Wednesday, January 28, 2009

Using Social Network Analysis with Version control data

As I mentioned in the last post, am experimenting about using social network analysis (sna) on verision control data. Now with SVNPlot project, I have a way of converting the Subversion logs into sqlite database. It allows me to query the data in many different ways.

I used the Rietveld repository data and did some premilinary analysis. I am not an expert on SNA but Initial results look very interesting and promising. You can see the results on my website

Update : Oscar Castaneda has added SNA data extraction to SVNPlot as part of GSoC 2010 project. He has used these modifications to analyze Apache repositories and reported his findings in ApacheCon. Check the details at
  1. Life After Google Summer of Code by Oscar Castaneda
  2. Oscar's GSoC 2010 proposal 
  3. Details on how to use his contributions in SVNPlot to extract the data.

Sunday, January 18, 2009

Social Network Analysis and Version Control

Recently I came across the concept of Social Network Analysis.

Given below is small introduction of Social Network Analysis is from Orgnet site
Social network analysis [SNA] is the mapping and measuring of relationships and flows between people, groups, organizations, computers, web sites, and other information/knowledge processing entities. The nodes in the network are the people and groups while the links show relationships or flows between the nodes. SNA provides both a visual and a mathematical analysis of human relationships.
The concept is originated in 'social sciences (socialogy, anthropology)' to study the relationships on communities. Today it is being used in fraud ring detection, identifying leaders in organizational network,analyzing the relience of computer networks and various other ways. The various casestudies from Orgnet site can give you good idea about the possibilities.
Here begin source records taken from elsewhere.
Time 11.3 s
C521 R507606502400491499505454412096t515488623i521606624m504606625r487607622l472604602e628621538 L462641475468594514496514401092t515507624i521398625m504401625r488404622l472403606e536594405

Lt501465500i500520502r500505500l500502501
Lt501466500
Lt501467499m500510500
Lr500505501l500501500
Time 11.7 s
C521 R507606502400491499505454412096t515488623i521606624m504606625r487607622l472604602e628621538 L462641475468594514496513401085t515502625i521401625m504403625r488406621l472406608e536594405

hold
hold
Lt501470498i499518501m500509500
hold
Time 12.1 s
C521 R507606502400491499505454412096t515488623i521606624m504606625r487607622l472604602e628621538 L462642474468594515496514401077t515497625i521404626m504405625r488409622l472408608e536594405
I started thinking about applying SNA for version control history with files and authors as nodes. There is some research going on in this area in universities. References below have few links. Google search with "data mining version control" will give you additional links

With SVNPlot, now I have a way of converting Subversion logs into an SQLite database. Also Python have some excellent libraries for Network analysis. I am using NetworkX for analysis and Matplotlib for visualization. I think such analysis will be useful in
  1. In indentifying the key developers and their specific areas in the project.
  2. Key files (files which are involved in the code changes more frequently than others)
  3. Identify the clusters of related files (across directories and modules)
I think the results will be useful to software development companies as well especially for getting advance warning for problems and especially big projects in indentifying critical developers, planning the technology transfer during movement from people from one project to another etc. I see many exciting possibilities.

The initial results are interesting. I will put up the charts/analysis etc on my site in a few days time.

References and Interesting Articles/Links
  1. Introduction to Social Network Analysis (from
  2. Casestudies of Social Network Analysis (from
  3. Wikipedia page on Social Networks (Check the history of Social Network Analysis)
  4. Social Life of Routers (Computer networks as social networks)
  5. Finding Go-to People and Subject Matter Experts in Organization
  6. Predicting Defects using Network Analysis on Dependency Graphs – ICSE 2008
  7. Mining Software Archives (a special issue of IEEE magazine)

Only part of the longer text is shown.